When disabling a CoreSight path, the driver follows a sequential
order: the source device is disabled first, followed by flushing and
disabling the TMC. We expect that there should be no contention
between source devices and the sink when disabling the path. For a
subsystem ETM, I expect we should also follow this sequence.

Leo
Re: [PATCH] coresight-tmc: Add configurable timeout for flush and tmcready
Posted by Yuanfang Zhang 3 months, 1 week ago

On 6/30/2025 7:08 PM, Leo Yan wrote:
> On Mon, Jun 30, 2025 at 06:40:53PM +0800, Yuanfang Zhang wrote:
> 
> [...]
> 
>>>>> The current implementation uses a fixed timeout via
>>>>> coresight_timeout(), which may be insufficient when multiple
>>>>> sources are enabled or under heavy load, leading to TMC
>>>>> readiness or flush completion timeout.
>>>
>>> I would suggest that we first make clear if this is a hardware quirk or
>>> a common issue in Arm CoreSight.
> 
>> sure, now this issue has been found that not only CPU ETM, but also subsystem ETM.
> 
> As the commit log states, "sources are enabled or under heavy load,
> leading to TMC readiness or flush completion timeout." I would like to
> confirm how this situation can happen.
> 
Enable all etms, then cat TMC without disable source.

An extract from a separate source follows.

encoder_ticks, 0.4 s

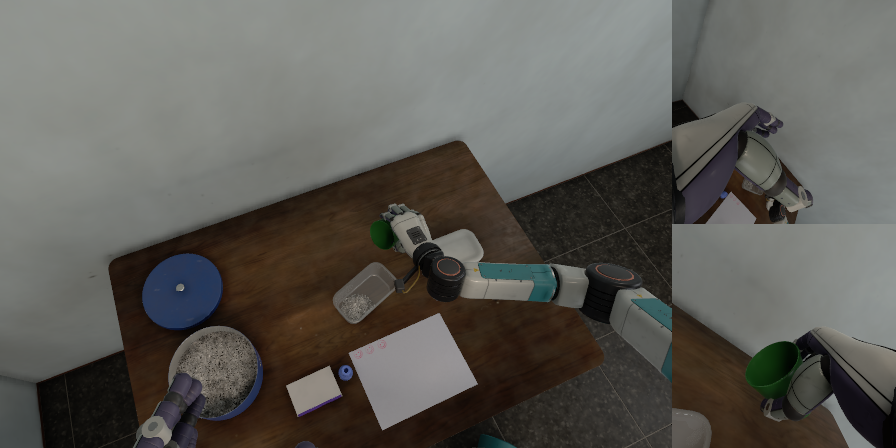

> When disabling a CoreSight path, the driver follows a sequential
> order: the source device is disabled first, followed by flushing and
> disabling the TMC. We expect that there should be no contention
> between source devices and the sink when disabling the path. For a
> subsystem ETM, I expect we should also follow this sequence.
> 
> Leo
this issue is a different case: running cat tmc directly did not disable source.